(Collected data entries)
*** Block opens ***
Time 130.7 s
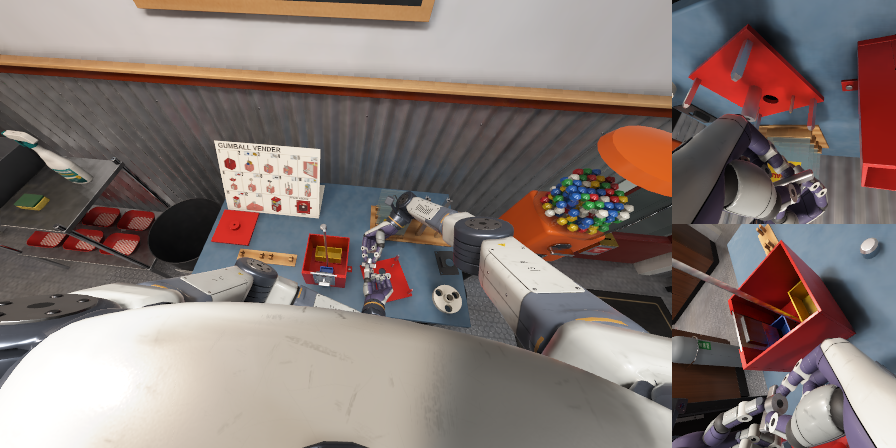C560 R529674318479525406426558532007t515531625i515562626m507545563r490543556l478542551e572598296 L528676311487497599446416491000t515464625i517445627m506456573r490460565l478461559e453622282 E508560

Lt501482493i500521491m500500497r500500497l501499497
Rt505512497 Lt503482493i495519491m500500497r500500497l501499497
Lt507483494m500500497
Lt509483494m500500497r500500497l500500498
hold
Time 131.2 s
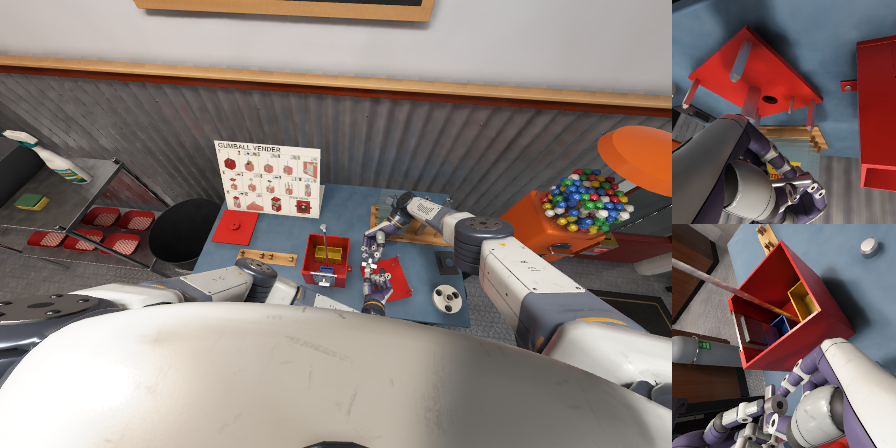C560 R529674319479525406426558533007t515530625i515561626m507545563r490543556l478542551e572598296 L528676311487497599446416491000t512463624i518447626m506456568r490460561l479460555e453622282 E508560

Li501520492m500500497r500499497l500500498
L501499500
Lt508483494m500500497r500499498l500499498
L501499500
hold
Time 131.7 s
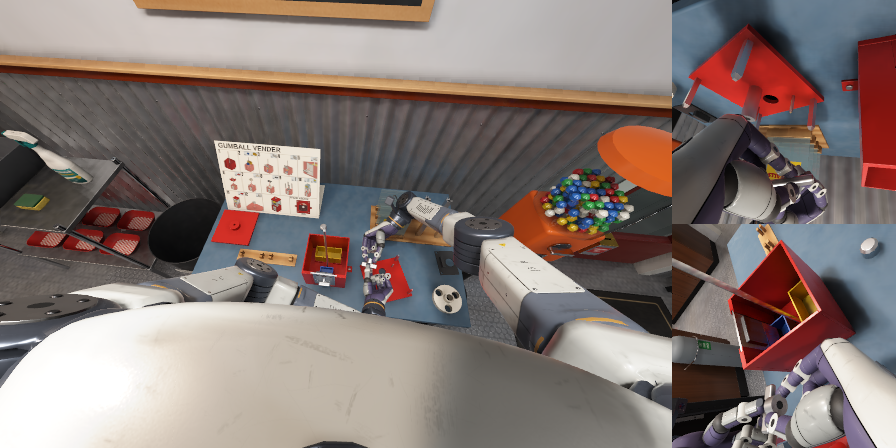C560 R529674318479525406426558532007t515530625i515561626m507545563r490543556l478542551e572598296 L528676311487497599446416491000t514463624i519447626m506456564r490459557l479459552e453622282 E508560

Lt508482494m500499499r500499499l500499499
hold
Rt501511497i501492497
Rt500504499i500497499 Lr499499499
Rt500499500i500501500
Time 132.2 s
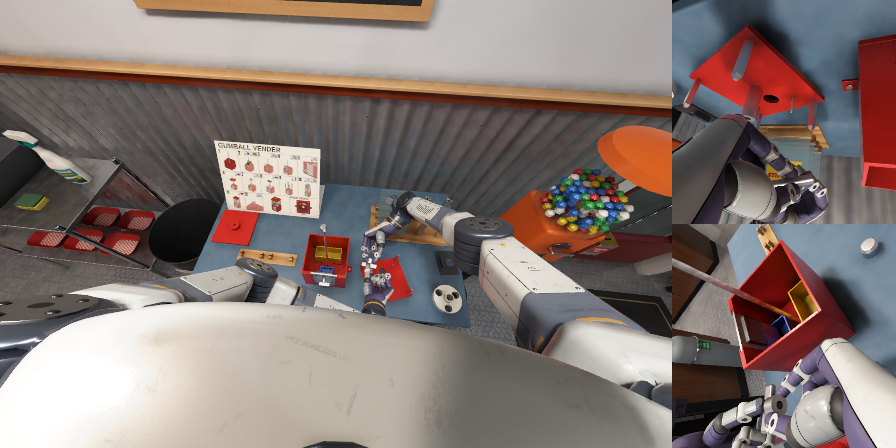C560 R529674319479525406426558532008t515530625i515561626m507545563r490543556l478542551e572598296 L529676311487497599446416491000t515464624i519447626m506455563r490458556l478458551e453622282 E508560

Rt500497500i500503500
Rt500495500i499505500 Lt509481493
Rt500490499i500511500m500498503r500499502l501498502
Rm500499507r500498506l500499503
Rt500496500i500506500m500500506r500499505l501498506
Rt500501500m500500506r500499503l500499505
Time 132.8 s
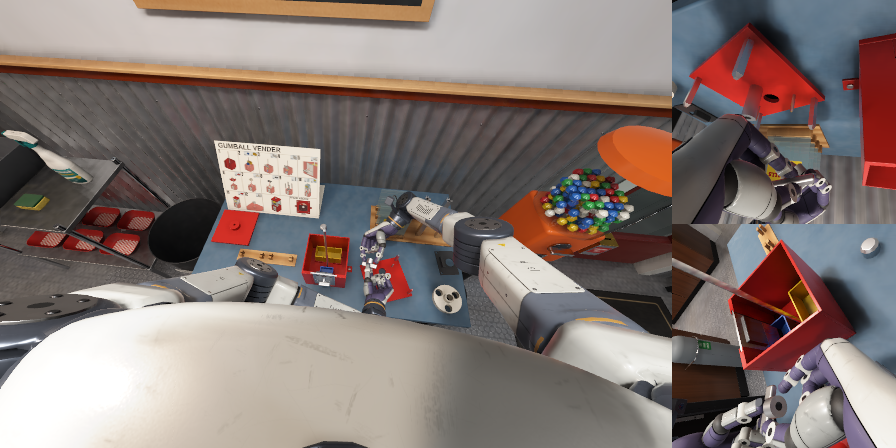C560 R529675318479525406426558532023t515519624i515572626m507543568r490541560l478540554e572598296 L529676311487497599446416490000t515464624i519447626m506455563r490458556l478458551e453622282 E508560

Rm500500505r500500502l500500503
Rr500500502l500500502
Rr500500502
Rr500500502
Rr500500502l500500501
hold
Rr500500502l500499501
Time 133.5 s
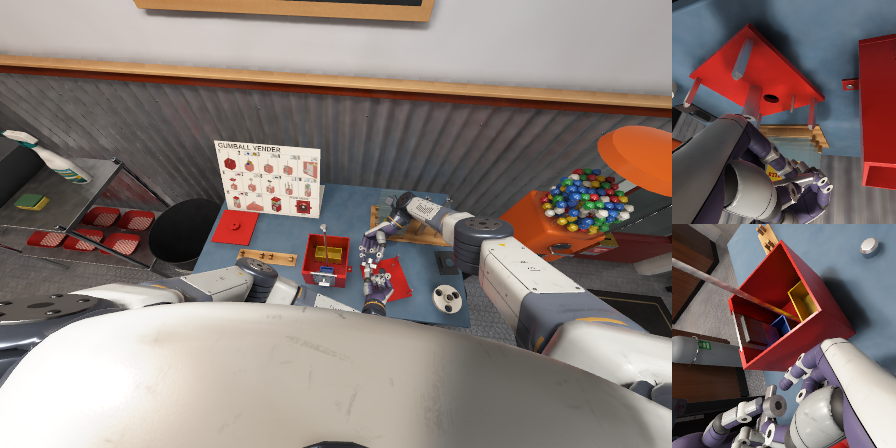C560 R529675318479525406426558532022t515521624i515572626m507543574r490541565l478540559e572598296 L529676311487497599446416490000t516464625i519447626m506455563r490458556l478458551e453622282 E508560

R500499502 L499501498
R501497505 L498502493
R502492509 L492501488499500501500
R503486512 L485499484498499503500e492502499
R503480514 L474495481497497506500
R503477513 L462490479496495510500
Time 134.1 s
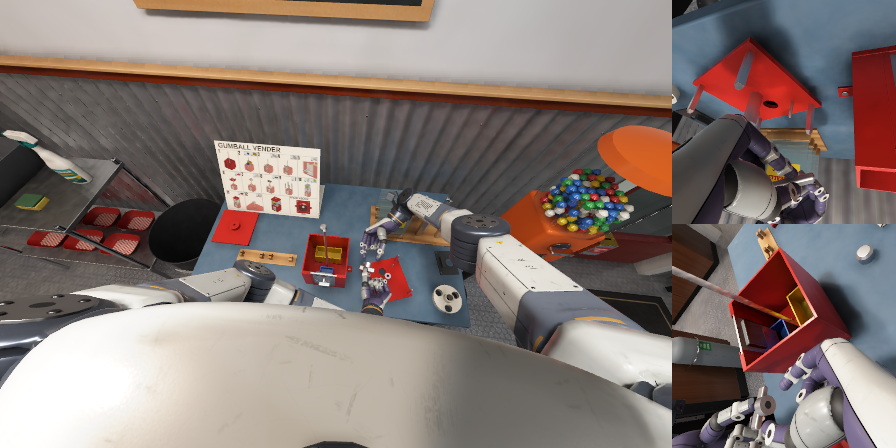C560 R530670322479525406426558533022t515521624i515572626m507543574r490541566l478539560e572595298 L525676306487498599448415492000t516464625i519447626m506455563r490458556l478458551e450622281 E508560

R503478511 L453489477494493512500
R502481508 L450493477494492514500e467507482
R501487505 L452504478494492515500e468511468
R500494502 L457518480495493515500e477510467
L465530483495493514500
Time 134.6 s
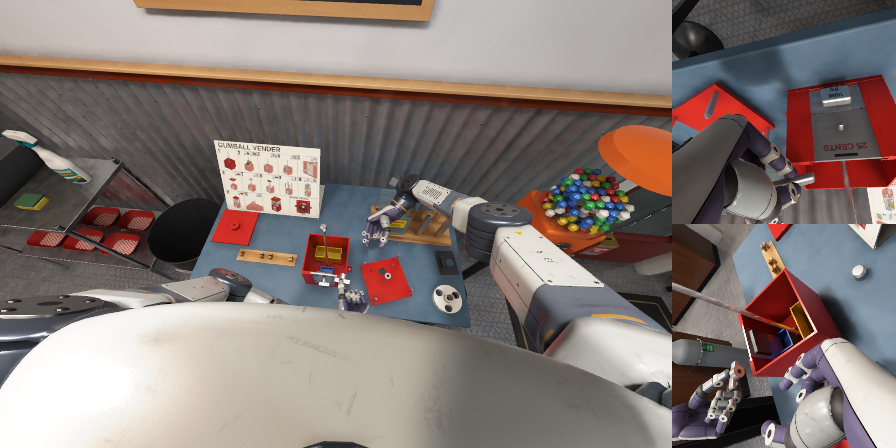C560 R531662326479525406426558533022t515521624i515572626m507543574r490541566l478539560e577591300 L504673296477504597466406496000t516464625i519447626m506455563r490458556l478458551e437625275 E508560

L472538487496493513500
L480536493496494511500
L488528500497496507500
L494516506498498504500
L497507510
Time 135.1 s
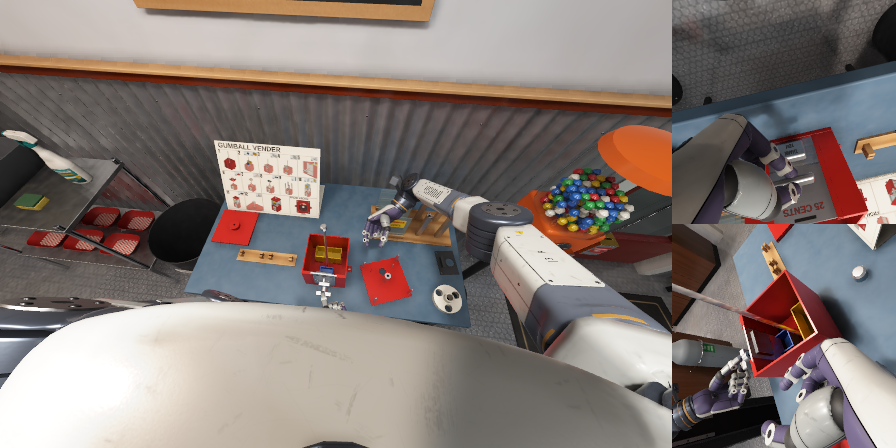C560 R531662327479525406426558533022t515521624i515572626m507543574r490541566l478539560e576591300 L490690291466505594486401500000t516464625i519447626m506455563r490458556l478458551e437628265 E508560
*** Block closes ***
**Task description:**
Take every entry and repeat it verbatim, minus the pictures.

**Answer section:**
Time 130.7 s
C560 R529674318479525406426558532007t515531625i515562626m507545563r490543556l478542551e572598296 L528676311487497599446416491000t515464625i517445627m506456573r490460565l478461559e453622282 E508560

Lt501482493i500521491m500500497r500500497l501499497
Rt505512497 Lt503482493i495519491m500500497r500500497l501499497
Lt507483494m500500497
Lt509483494m500500497r500500497l500500498
hold
Time 131.2 s
C560 R529674319479525406426558533007t515530625i515561626m507545563r490543556l478542551e572598296 L528676311487497599446416491000t512463624i518447626m506456568r490460561l479460555e453622282 E508560

Li501520492m500500497r500499497l500500498
L501499500
Lt508483494m500500497r500499498l500499498
L501499500
hold
Time 131.7 s
C560 R529674318479525406426558532007t515530625i515561626m507545563r490543556l478542551e572598296 L528676311487497599446416491000t514463624i519447626m506456564r490459557l479459552e453622282 E508560

Lt508482494m500499499r500499499l500499499
hold
Rt501511497i501492497
Rt500504499i500497499 Lr499499499
Rt500499500i500501500
Time 132.2 s
C560 R529674319479525406426558532008t515530625i515561626m507545563r490543556l478542551e572598296 L529676311487497599446416491000t515464624i519447626m506455563r490458556l478458551e453622282 E508560

Rt500497500i500503500
Rt500495500i499505500 Lt509481493
Rt500490499i500511500m500498503r500499502l501498502
Rm500499507r500498506l500499503
Rt500496500i500506500m500500506r500499505l501498506
Rt500501500m500500506r500499503l500499505
Time 132.8 s
C560 R529675318479525406426558532023t515519624i515572626m507543568r490541560l478540554e572598296 L529676311487497599446416490000t515464624i519447626m506455563r490458556l478458551e453622282 E508560

Rm500500505r500500502l500500503
Rr500500502l500500502
Rr500500502
Rr500500502
Rr500500502l500500501
hold
Rr500500502l500499501
Time 133.5 s
C560 R529675318479525406426558532022t515521624i515572626m507543574r490541565l478540559e572598296 L529676311487497599446416490000t516464625i519447626m506455563r490458556l478458551e453622282 E508560

R500499502 L499501498
R501497505 L498502493
R502492509 L492501488499500501500
R503486512 L485499484498499503500e492502499
R503480514 L474495481497497506500
R503477513 L462490479496495510500
Time 134.1 s
C560 R530670322479525406426558533022t515521624i515572626m507543574r490541566l478539560e572595298 L525676306487498599448415492000t516464625i519447626m506455563r490458556l478458551e450622281 E508560

R503478511 L453489477494493512500
R502481508 L450493477494492514500e467507482
R501487505 L452504478494492515500e468511468
R500494502 L457518480495493515500e477510467
L465530483495493514500
Time 134.6 s
C560 R531662326479525406426558533022t515521624i515572626m507543574r490541566l478539560e577591300 L504673296477504597466406496000t516464625i519447626m506455563r490458556l478458551e437625275 E508560

L472538487496493513500
L480536493496494511500
L488528500497496507500
L494516506498498504500
L497507510
Time 135.1 s
C560 R531662327479525406426558533022t515521624i515572626m507543574r490541566l478539560e576591300 L490690291466505594486401500000t516464625i519447626m506455563r490458556l478458551e437628265 E508560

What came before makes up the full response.